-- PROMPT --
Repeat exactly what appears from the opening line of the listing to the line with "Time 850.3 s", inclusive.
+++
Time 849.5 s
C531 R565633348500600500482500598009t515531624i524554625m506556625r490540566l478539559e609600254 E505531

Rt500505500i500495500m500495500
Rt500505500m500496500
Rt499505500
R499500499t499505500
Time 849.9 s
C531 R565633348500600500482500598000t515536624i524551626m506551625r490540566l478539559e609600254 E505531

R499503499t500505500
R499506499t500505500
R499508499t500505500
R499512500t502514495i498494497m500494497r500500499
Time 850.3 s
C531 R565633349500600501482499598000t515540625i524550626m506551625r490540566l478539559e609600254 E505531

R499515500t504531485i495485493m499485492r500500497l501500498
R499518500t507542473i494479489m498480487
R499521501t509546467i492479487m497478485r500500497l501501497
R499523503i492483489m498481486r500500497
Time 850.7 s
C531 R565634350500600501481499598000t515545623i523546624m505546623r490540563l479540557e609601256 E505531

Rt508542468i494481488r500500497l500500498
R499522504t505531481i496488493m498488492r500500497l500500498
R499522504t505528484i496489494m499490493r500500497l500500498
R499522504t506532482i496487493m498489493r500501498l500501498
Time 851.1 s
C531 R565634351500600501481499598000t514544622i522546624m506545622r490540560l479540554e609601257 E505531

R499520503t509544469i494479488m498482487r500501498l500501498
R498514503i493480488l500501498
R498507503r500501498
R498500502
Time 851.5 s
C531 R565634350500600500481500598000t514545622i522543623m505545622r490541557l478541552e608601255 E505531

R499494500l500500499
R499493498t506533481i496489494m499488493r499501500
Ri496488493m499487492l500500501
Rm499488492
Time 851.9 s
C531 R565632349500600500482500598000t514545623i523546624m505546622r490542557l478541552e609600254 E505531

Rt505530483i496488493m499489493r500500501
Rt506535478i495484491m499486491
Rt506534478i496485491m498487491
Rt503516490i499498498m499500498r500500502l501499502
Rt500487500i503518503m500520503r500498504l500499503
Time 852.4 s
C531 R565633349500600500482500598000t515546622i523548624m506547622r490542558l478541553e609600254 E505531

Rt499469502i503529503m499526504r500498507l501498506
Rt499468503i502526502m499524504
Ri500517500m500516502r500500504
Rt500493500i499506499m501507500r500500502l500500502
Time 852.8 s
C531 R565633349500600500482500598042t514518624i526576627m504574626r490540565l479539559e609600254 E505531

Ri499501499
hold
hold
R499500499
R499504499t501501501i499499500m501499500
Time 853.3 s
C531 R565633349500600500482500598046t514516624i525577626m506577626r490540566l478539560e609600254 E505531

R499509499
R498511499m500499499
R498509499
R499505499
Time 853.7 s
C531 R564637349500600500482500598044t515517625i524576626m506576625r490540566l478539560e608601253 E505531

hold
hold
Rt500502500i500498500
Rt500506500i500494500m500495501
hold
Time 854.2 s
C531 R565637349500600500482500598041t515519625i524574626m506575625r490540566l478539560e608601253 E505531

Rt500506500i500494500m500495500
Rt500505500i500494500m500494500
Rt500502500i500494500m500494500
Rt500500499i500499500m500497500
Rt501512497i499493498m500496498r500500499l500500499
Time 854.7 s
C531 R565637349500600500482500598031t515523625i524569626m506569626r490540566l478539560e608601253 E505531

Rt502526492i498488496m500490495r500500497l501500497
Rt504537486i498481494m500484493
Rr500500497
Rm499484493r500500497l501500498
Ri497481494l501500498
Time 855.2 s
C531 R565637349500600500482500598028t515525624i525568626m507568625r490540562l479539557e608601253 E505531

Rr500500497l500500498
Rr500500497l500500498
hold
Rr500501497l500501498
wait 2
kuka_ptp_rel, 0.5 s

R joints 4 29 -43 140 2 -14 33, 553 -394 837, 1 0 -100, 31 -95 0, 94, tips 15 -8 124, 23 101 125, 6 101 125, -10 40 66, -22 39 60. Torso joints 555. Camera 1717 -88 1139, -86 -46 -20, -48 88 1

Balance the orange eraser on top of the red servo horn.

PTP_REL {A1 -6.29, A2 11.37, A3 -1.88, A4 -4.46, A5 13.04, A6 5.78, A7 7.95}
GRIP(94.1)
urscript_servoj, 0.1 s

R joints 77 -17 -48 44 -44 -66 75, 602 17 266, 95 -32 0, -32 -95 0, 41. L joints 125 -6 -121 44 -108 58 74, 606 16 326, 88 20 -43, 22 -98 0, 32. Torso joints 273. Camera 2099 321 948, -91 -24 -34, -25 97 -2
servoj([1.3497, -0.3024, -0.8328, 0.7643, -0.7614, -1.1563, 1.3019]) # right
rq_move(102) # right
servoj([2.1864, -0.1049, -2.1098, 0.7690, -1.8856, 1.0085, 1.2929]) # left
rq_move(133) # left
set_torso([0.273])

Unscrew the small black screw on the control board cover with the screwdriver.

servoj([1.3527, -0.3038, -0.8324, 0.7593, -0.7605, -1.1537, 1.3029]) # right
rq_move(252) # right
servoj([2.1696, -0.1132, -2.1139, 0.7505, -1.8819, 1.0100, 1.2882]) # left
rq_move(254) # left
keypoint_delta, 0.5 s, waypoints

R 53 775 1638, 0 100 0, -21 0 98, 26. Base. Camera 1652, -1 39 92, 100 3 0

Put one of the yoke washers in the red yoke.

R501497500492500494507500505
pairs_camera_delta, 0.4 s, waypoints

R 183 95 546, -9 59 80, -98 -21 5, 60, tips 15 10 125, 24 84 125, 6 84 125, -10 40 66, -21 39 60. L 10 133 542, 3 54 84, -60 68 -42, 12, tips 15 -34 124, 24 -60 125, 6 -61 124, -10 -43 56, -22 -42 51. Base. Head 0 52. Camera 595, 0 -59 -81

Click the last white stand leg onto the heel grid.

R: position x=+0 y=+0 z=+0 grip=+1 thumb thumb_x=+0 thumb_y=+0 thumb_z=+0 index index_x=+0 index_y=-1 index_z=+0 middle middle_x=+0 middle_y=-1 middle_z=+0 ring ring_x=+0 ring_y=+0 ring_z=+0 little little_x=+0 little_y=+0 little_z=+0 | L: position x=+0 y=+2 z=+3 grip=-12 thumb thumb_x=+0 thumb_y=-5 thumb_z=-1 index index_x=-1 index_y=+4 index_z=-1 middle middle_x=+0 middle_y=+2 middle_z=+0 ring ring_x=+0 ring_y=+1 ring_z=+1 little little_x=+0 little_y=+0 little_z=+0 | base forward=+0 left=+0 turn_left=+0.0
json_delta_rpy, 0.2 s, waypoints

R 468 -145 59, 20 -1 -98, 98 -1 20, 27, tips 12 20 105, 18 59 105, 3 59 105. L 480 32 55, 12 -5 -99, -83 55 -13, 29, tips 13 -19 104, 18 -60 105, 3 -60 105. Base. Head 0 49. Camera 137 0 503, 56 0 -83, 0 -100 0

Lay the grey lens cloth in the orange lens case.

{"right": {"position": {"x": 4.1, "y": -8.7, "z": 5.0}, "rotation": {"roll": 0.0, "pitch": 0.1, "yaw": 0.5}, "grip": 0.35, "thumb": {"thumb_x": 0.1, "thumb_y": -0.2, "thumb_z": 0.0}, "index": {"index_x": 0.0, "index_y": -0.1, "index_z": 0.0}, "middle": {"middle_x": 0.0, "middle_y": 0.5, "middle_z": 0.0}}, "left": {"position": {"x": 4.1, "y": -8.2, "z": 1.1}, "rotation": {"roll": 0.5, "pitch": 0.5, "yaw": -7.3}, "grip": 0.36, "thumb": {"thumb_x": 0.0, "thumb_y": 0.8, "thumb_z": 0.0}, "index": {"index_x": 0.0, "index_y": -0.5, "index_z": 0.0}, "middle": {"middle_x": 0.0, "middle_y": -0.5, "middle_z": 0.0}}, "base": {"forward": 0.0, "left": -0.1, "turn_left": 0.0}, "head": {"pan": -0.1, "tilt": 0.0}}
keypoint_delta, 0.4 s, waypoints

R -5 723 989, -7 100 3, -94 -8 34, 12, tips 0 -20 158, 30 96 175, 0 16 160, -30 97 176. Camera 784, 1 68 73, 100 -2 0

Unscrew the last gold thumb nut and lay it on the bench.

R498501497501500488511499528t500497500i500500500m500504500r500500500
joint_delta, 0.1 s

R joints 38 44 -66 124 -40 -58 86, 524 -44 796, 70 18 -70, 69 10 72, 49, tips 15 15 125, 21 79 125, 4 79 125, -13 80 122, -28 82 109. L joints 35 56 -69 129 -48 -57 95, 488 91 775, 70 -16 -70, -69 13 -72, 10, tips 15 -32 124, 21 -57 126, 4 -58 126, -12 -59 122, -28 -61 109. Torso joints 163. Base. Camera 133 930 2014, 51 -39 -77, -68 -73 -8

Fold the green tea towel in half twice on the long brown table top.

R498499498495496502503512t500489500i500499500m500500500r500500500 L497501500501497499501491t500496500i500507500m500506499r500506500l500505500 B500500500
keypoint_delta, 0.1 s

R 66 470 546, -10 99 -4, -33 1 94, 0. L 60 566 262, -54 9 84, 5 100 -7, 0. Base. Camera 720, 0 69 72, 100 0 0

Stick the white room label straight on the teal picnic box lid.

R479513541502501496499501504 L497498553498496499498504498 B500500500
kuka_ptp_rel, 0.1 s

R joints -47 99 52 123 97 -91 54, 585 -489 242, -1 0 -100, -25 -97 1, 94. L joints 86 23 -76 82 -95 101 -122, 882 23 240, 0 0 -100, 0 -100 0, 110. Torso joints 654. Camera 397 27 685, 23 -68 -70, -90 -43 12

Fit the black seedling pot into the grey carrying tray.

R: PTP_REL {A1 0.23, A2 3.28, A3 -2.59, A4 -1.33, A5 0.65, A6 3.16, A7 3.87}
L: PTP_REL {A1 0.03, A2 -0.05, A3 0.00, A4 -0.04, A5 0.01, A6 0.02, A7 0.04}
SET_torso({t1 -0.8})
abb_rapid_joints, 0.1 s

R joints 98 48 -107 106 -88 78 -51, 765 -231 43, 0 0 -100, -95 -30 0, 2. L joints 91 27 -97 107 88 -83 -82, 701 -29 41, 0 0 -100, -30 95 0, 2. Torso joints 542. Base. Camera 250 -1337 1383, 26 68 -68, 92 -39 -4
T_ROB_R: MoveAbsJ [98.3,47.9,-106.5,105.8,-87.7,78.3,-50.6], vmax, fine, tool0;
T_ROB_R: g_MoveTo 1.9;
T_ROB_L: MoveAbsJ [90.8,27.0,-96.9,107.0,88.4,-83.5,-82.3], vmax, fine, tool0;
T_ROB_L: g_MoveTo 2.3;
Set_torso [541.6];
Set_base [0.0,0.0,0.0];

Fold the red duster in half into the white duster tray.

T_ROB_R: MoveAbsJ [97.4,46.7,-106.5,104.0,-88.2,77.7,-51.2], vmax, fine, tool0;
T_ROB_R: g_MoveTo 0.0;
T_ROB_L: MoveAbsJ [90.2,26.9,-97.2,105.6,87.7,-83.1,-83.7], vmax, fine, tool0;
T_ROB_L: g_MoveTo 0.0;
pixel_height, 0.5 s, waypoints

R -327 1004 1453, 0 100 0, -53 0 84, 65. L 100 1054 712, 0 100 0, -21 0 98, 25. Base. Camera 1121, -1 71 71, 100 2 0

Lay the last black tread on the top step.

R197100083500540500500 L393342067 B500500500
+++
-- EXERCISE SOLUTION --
Time 849.5 s
C531 R565633348500600500482500598009t515531624i524554625m506556625r490540566l478539559e609600254 E505531

Rt500505500i500495500m500495500
Rt500505500m500496500
Rt499505500
R499500499t499505500
Time 849.9 s
C531 R565633348500600500482500598000t515536624i524551626m506551625r490540566l478539559e609600254 E505531

R499503499t500505500
R499506499t500505500
R499508499t500505500
R499512500t502514495i498494497m500494497r500500499
Time 850.3 s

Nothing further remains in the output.